Data are represented as mean ± SEM. ^∗∗p < 0.01; 5 dpf.

Grxcr1 Localizes in the Golgi Apparatus and ERGIC of the Hair Cells

(A–C) Confocal sections of the anterior macula. Shown are partial colocalization of Grxcr1 (red) and phalloidin (A), GM130 (B), or KDEL (green, C). Individual hair cells are outlined in white. Blue, red, and yellow arrows show Grxcr1 localization in the cell body, hair bundles, and kinocilia, respectively. The confocal sections were selected based on the localization of the organelles of interest (hair bundles, Golgi, and ER), hence the differences in Grxcr1 localization.
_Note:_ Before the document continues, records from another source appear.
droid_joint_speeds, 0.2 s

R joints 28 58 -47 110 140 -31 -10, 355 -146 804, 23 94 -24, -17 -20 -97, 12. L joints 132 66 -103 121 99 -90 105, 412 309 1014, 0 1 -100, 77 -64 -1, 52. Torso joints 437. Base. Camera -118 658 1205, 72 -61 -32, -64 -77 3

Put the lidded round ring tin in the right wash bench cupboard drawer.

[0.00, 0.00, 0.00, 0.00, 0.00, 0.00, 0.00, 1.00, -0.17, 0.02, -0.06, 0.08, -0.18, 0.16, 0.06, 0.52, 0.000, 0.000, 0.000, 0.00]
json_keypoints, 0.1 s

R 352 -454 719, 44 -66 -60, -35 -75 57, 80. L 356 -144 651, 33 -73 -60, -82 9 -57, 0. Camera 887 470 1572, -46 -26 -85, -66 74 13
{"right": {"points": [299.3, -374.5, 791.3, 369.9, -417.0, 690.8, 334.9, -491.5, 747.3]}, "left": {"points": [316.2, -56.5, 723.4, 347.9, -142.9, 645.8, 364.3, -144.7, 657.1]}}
Nuclei are outlined in blue; 5 dpf.

The Integrity of the cis-Golgi and Abundance of Ush1c and Ush1ga Are Affected in grxcr1^−/− Mutants

(A and B) Immunolabeling of GM130 in the anterior maculae of grxcr1^+/+ (A) and grxcr1^−/− (B).

(C) Quantification of GM130 signal intensity in grxcr1^+/+ (n = 29 larvae) and grxcr1^−/− (n = 29 larvae) anterior maculae.

(D and E) Immunolabeling of Ush1c in the anterior maculae of grxcr1^+/+ (D) and grxcr1^−/− larvae (E).

(F) Quantification of Ush1c signal intensity in the anterior macula of grxcr1^+/+ (n = 37 larvae) and grxcr1^−/− larvae (n = 37 larvae).

(G and H) Immunolabeling of Ush1ga in the anterior maculae of grxcr1^+/+ (G) and grxcr1^−/− larvae (H).

(I) Quantification of Ush1ga signal intensity in grxcr1^+/+ (n = 33 larvae) and grxcr1^−/− larvae (n = 36 larvae).

(J and K) Immunolabeling of Ush1g in the anterior maculae of grxcr1^+/+ (J) and grxcr1^−/− larvae (K).

(L) Quantification of Ush1g signal intensity in grxcr1^+/+ (n = 14 larvae) and grxcr1^−/− larvae (n = 15 larvae).

Data were normalized to grxcr1^+/+ and are represented as mean ± SEM. ^∗p < 0.05; 5 dpf.

Grxcr1 Destabilizes Ush1c-Ush1ga Interactions

(A and B) Proximity ligation assay for Ush1c and Ush1g in the anterior maculae of grxcr1^+/+ (A) and grxcr1^−/− larvae (B) at 5 dpf.

(C) Quantification of Ush1c-Ush1g interactions in grxcr1^+/+ (n = 44 larvae), grxcr1^−/− larvae (n = 45 larvae), and grxcr1^+/+ larvae that were incubated with only one primary antibody (control, n = 11 larvae). Data were normalized to grxcr1^+/+. Individual hair cells are outlined in white. Nuclei are outlined in blue.

(D) MDCK cells were transfected with ush1c-HA, ush1ga-GFP, and grxcr1-HA (+) or not (−). Extracted proteins were immunoprecipitated with an anti-GFP antibody and blotted using anti-Ush1c, anti-GFP, and anti-HA antibodies.

(E) Quantification of the Ush1c level in bound fractions in the presence or absence of Grxcr1 (n = 4 experiments). Data were normalized to input and are presented as a ratio amount of normalized Ush1c in the presence of Grxcr1 over the amount of normalized Ush1c in the absence of Grxcr1.

Data are represented as mean ± SEM. ^∗p < 0.05.